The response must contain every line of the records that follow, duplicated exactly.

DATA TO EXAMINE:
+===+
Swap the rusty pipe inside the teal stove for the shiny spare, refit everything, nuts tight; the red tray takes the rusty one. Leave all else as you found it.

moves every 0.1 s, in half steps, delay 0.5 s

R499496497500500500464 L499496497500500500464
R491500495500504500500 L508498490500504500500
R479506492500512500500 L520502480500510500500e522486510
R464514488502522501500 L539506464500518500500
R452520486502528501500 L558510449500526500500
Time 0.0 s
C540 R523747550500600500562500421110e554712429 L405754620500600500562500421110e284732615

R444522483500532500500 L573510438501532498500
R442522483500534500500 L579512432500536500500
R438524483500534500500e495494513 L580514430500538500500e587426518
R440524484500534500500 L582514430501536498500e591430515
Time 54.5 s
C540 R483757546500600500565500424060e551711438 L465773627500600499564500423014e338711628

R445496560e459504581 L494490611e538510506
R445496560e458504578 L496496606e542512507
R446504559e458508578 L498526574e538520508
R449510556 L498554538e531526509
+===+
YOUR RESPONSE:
Swap the rusty pipe inside the teal stove for the shiny spare, refit everything, nuts tight; the red tray takes the rusty one. Leave all else as you found it.

moves every 0.1 s, in half steps, delay 0.5 s

R499496497500500500464 L499496497500500500464
R491500495500504500500 L508498490500504500500
R479506492500512500500 L520502480500510500500e522486510
R464514488502522501500 L539506464500518500500
R452520486502528501500 L558510449500526500500
Time 0.0 s
C540 R523747550500600500562500421110e554712429 L405754620500600500562500421110e284732615

R444522483500532500500 L573510438501532498500
R442522483500534500500 L579512432500536500500
R438524483500534500500e495494513 L580514430500538500500e587426518
R440524484500534500500 L582514430501536498500e591430515
Time 54.5 s
C540 R483757546500600500565500424060e551711438 L465773627500600499564500423014e338711628

R445496560e459504581 L494490611e538510506
R445496560e458504578 L496496606e542512507
R446504559e458508578 L498526574e538520508
R449510556 L498554538e531526509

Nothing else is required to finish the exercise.